The surefire way to be seen by a doctor in the emergency room right away is to mention any symptom of a heart attack Or tell triage you’re getting married the next day. Either one seems to expedite the process.

As assumed, they took ‘I’m having shortness of breath’ pretty seriously down there B-Town. I grew up in this particular nondescript suburb and if more years than I care to admit hadn’t already passed, I would be able to name every non-Caucasian kid in my class of 700. Its not nearly as understanding of difference as the metropolis from which it feeds. It is fair to say that my experience with the mental health system over the past 25 years has jaded my expectations of the humanity shown to any person mankind has deemed crazy.  I was especially nervous for the level of compassion for someone with mental illness at a hospital without a psychiatric unit. Funny thing when your expectations are in the toilet you tend to be blow away by even the most basic of courtesies.  I was overwhelmed by the kindness shown to my mom by everyone. She wasn’t treated like a pariah or a child. They were kind and sincere. Not at all what I expected after I had already quietly outed her mental illness diagnosis to the attending nurse.

In the end it wasn’t a heart attack, although I don’t know that hypertrophic cardiomyopathy is any better. Especially since it’s buried deep within my mom’s DNA – and subsequently possibly ours – and is generally only discovered when the afflicted drops dead.  It cannot be cured and only added to the gang of hoodlum ailments cracking their knuckles in line to kill my mom.

My mom has always said, “I’m going to live until I’m 80. I come from good stock,” in response to whatever health issue I was was wailing about (usually smoking.) And time and time again, she survives. Ever the cynic regarding her health, she’s slowly making a believer of me.  And I will gladly eat that crow if she makes it another 17 years, 5 months, and 2 days.

Get Off the Fence Already

For more than a week, I’ve been perched upon a fence teetering between the easy out and jumping into the challenge. The nonsensical part is that I made up my mind to do something a long time ago and have been expending far too much energy waffling atop that fence.

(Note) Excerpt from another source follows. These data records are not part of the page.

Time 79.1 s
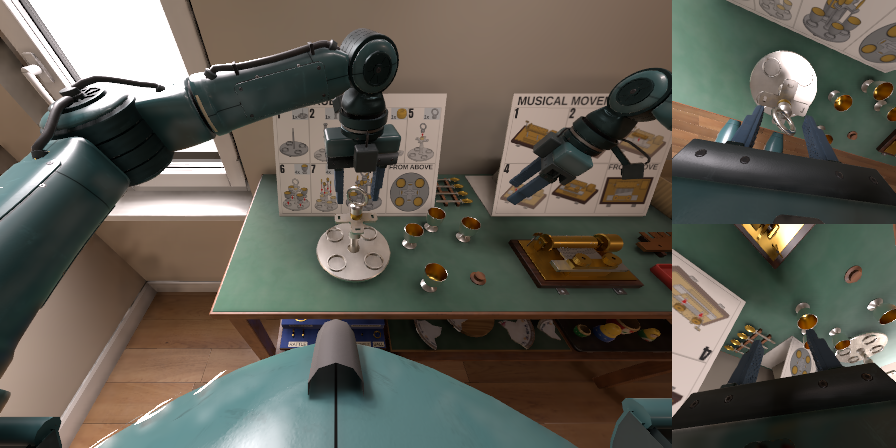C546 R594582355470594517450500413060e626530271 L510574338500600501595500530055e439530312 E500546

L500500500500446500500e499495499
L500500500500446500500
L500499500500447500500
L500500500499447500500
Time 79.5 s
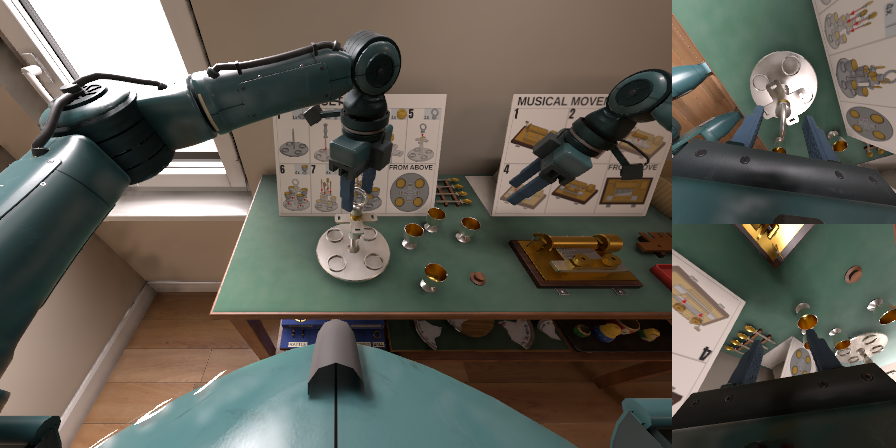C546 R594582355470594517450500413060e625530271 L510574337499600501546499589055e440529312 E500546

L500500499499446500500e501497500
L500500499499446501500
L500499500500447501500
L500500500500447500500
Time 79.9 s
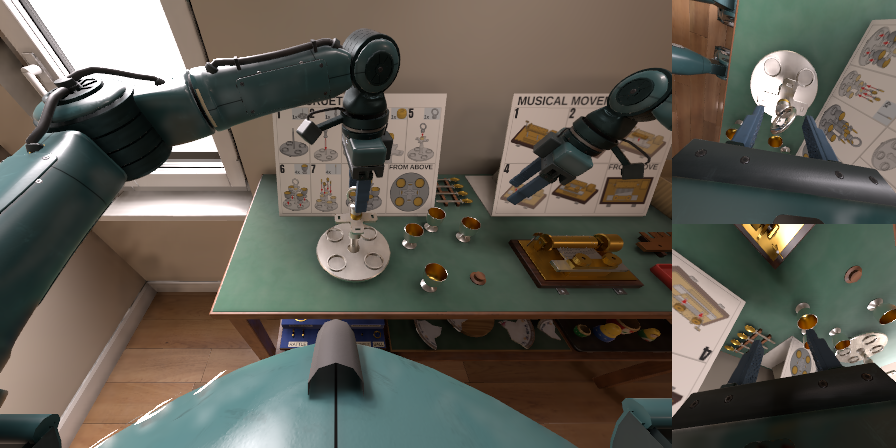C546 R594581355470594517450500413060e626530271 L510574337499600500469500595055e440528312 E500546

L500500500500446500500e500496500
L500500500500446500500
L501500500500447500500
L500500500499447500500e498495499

Yesterday I called a donor with a question for work. She turned out to be a lobbyist. After hearing my idea she gently tipped me off of the fence, in the wonderful way only a Midwestern mother can.

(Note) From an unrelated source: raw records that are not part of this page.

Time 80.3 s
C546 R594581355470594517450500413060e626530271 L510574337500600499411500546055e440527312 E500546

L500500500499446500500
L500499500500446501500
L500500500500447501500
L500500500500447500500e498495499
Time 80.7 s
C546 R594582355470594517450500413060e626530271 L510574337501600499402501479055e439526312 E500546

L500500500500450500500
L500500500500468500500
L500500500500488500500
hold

Riding a fence is stupid anyway. I have no idea how to get Congress to make a change to a law, but I’m going to find out.

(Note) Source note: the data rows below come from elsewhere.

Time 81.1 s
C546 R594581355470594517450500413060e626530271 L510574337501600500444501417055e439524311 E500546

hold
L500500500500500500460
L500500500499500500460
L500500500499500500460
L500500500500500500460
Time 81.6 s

You don’t get to call my mom and the other 46.1 million Americans  ‘mental defectives.’  Watch out 18 U.S.C. § 922 : US Code – Section 922. I’m coming for you.

Lol. Congress.

Mr. Buford noted in his response to my letter that the he learned the term ‘mental defectives from 18 U.S.C. § 922 : US Code – Section 922.  WTF is the term ‘mental defectives’ doing in US law? I emailed one of my college besties and go-to attorney to find out how to change the language.

Me: Hey – how do you change a word in a thing like this: 18 U.S.C. § 922 : US Code – Section 922? What is ‘this’ anyway?
Rasher: The citation below is to a statute (federal statutes – United States Code). Knowing what this is, I am now more curious why you are citing/referring to it??  I’m sure there is good reason.
Me: Well, if you’re Mr. Buford in California who has no concept of mental illness or the language to use when referencing it and you pull this statute as you reference point when talking to the media, you are perpetuating a stigma without even really intending to.
Rasher: Ah, so it’s in the statute.  So…..now what?  I feel some sort of crusade is about to be embarked upon….
Me: Who do I ask to change the language in the statute?
Rasher: Lol. Congress.

Lol. Congress. She just named my first book about my next ‘crusade.’